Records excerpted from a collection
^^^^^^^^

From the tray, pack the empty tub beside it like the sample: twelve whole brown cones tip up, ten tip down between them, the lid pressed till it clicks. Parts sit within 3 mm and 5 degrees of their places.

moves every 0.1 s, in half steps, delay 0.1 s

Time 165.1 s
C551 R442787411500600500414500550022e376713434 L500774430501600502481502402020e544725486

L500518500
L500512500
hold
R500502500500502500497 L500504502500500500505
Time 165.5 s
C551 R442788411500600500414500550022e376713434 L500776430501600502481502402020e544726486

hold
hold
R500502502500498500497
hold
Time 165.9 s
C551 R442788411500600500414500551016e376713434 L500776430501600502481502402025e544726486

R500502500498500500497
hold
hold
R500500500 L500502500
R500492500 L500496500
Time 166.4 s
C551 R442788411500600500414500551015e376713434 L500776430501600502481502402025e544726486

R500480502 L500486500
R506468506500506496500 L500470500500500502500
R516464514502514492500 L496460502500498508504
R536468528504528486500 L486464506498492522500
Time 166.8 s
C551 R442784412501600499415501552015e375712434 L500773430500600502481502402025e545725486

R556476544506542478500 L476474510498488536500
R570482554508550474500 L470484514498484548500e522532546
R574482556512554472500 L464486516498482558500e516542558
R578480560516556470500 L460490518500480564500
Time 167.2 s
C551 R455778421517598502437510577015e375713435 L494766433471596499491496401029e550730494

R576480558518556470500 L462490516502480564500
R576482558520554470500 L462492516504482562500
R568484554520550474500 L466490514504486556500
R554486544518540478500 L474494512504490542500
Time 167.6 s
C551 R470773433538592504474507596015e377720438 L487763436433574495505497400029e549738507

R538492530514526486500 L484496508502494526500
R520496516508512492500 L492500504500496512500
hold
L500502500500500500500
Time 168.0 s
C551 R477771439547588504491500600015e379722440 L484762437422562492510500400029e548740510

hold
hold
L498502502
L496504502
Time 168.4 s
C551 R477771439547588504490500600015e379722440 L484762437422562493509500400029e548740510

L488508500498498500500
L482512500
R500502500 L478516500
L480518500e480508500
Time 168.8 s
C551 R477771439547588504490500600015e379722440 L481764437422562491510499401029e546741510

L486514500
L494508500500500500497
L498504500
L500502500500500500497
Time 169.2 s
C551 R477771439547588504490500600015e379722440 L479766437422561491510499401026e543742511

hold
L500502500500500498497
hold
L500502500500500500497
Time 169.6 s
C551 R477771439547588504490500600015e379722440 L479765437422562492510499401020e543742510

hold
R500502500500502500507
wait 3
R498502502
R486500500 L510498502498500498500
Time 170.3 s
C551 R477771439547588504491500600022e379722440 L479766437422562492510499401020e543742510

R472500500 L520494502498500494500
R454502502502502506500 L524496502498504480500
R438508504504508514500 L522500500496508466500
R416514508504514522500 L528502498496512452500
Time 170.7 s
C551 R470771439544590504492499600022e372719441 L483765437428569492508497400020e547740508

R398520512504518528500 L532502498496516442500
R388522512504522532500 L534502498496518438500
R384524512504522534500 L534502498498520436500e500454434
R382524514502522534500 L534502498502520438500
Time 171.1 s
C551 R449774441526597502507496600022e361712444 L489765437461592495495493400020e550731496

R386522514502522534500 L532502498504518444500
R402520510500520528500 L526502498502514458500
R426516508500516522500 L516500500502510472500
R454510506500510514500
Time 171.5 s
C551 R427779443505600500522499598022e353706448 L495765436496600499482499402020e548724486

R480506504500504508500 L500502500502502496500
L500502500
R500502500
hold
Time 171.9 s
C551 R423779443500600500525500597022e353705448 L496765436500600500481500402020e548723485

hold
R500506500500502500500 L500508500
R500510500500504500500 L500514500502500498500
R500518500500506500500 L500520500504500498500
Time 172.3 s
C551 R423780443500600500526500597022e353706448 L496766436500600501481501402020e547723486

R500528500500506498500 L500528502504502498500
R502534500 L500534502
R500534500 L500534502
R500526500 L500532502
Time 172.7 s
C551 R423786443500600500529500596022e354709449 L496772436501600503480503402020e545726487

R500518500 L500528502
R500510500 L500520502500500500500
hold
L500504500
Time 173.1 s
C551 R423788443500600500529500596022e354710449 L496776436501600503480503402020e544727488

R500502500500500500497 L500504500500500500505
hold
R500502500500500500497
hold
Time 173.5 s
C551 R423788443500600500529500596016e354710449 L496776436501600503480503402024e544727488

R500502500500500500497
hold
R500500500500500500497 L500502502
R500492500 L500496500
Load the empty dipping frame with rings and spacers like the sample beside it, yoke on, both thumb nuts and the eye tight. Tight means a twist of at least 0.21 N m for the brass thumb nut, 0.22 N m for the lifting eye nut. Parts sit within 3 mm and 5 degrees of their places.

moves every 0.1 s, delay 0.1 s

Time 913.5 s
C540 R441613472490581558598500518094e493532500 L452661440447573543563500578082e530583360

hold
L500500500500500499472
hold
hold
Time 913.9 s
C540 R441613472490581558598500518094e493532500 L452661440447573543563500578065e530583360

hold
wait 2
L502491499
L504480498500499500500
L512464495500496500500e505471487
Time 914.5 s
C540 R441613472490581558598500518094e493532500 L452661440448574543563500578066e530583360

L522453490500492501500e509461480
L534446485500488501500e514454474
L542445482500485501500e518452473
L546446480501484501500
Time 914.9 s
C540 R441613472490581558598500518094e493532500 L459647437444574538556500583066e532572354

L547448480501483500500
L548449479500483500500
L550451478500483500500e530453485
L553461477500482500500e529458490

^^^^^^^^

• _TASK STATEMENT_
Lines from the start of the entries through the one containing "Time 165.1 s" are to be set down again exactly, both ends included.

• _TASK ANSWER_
From the tray, pack the empty tub beside it like the sample: twelve whole brown cones tip up, ten tip down between them, the lid pressed till it clicks. Parts sit within 3 mm and 5 degrees of their places.

moves every 0.1 s, in half steps, delay 0.1 s

Time 165.1 s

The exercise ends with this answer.